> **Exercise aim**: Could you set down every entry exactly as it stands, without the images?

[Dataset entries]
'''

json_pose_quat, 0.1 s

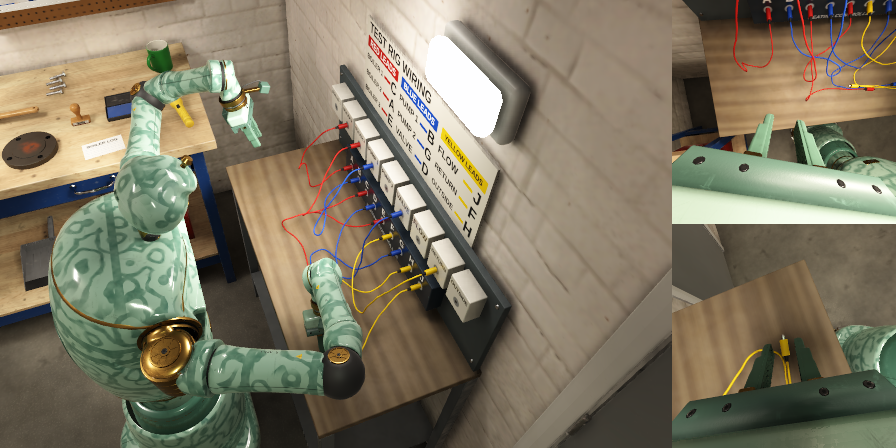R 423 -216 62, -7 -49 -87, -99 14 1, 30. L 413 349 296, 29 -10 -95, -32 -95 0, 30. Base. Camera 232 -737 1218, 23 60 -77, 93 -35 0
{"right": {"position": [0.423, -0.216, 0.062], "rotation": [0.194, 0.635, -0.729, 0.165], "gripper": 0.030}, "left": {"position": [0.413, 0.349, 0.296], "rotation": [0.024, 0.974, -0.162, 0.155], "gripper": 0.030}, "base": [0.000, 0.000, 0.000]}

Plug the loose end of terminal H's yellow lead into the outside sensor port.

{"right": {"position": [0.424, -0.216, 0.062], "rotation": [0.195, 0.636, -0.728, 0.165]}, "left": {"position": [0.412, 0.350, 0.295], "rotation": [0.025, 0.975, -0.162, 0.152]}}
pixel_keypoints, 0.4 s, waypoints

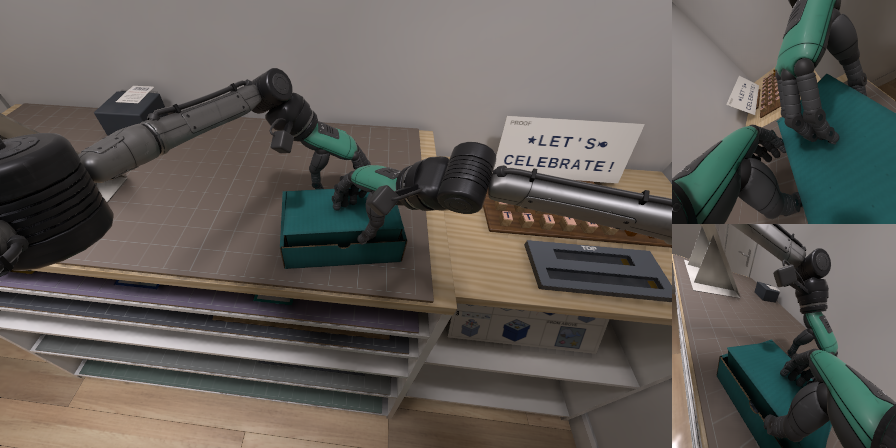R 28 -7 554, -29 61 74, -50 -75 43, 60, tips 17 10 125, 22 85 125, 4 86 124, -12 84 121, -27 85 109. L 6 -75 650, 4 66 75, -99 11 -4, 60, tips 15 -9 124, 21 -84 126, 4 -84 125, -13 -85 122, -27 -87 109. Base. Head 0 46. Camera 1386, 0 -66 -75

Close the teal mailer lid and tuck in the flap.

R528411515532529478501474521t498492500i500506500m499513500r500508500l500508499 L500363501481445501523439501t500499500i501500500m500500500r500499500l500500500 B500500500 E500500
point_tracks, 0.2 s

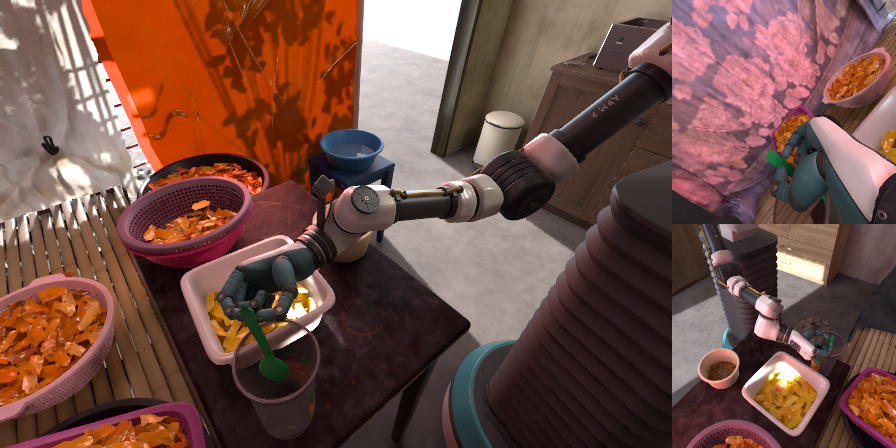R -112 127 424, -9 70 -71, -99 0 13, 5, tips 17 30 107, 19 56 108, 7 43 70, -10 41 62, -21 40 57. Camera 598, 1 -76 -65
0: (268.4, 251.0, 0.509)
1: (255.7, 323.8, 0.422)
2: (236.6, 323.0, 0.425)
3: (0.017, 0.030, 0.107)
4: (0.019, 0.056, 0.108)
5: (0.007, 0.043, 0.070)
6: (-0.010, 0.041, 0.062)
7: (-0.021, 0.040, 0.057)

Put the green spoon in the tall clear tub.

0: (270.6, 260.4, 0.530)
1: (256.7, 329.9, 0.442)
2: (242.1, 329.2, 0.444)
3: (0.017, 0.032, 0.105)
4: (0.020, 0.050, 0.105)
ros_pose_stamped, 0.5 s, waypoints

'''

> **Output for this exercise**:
json_pose_quat, 0.1 s

R 423 -216 62, -7 -49 -87, -99 14 1, 30. L 413 349 296, 29 -10 -95, -32 -95 0, 30. Base. Camera 232 -737 1218, 23 60 -77, 93 -35 0
{"right": {"position": [0.423, -0.216, 0.062], "rotation": [0.194, 0.635, -0.729, 0.165], "gripper": 0.030}, "left": {"position": [0.413, 0.349, 0.296], "rotation": [0.024, 0.974, -0.162, 0.155], "gripper": 0.030}, "base": [0.000, 0.000, 0.000]}

Plug the loose end of terminal H's yellow lead into the outside sensor port.

{"right": {"position": [0.424, -0.216, 0.062], "rotation": [0.195, 0.636, -0.728, 0.165]}, "left": {"position": [0.412, 0.350, 0.295], "rotation": [0.025, 0.975, -0.162, 0.152]}}
pixel_keypoints, 0.4 s, waypoints

R 28 -7 554, -29 61 74, -50 -75 43, 60, tips 17 10 125, 22 85 125, 4 86 124, -12 84 121, -27 85 109. L 6 -75 650, 4 66 75, -99 11 -4, 60, tips 15 -9 124, 21 -84 126, 4 -84 125, -13 -85 122, -27 -87 109. Base. Head 0 46. Camera 1386, 0 -66 -75

Close the teal mailer lid and tuck in the flap.

R528411515532529478501474521t498492500i500506500m499513500r500508500l500508499 L500363501481445501523439501t500499500i501500500m500500500r500499500l500500500 B500500500 E500500
point_tracks, 0.2 s

R -112 127 424, -9 70 -71, -99 0 13, 5, tips 17 30 107, 19 56 108, 7 43 70, -10 41 62, -21 40 57. Camera 598, 1 -76 -65
0: (268.4, 251.0, 0.509)
1: (255.7, 323.8, 0.422)
2: (236.6, 323.0, 0.425)
3: (0.017, 0.030, 0.107)
4: (0.019, 0.056, 0.108)
5: (0.007, 0.043, 0.070)
6: (-0.010, 0.041, 0.062)
7: (-0.021, 0.040, 0.057)

Put the green spoon in the tall clear tub.

0: (270.6, 260.4, 0.530)
1: (256.7, 329.9, 0.442)
2: (242.1, 329.2, 0.444)
3: (0.017, 0.032, 0.105)
4: (0.020, 0.050, 0.105)
ros_pose_stamped, 0.5 s, waypoints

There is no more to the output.